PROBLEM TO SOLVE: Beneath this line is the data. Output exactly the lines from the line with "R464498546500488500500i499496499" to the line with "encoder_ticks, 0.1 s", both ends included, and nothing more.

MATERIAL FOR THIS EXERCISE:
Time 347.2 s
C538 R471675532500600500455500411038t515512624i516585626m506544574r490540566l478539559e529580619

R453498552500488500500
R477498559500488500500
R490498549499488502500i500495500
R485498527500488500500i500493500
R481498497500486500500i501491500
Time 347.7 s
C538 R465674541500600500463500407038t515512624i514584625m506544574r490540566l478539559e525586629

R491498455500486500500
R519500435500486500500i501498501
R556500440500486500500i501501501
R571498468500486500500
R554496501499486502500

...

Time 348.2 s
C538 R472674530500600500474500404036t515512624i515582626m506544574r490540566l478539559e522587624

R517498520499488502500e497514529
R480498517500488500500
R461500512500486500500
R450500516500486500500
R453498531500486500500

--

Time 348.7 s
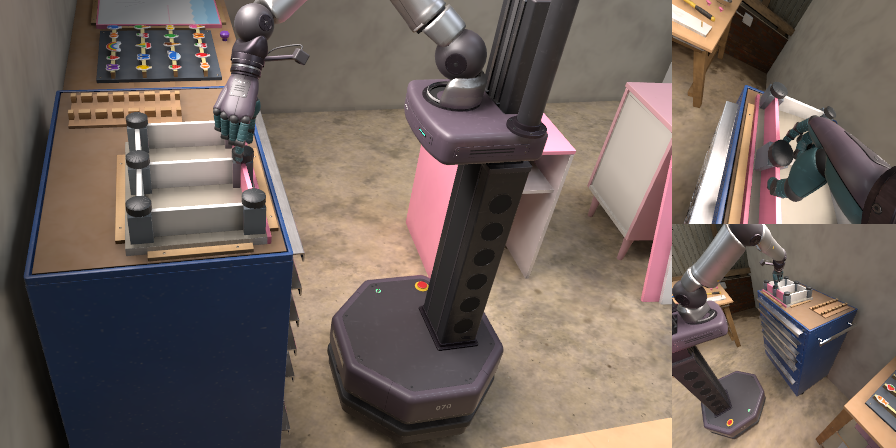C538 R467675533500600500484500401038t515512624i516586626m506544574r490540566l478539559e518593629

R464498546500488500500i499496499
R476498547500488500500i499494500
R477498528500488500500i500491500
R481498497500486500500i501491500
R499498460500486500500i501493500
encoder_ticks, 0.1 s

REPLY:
R464498546500488500500i499496499
R476498547500488500500i499494500
R477498528500488500500i500491500
R481498497500486500500i501491500
R499498460500486500500i501493500
encoder_ticks, 0.1 s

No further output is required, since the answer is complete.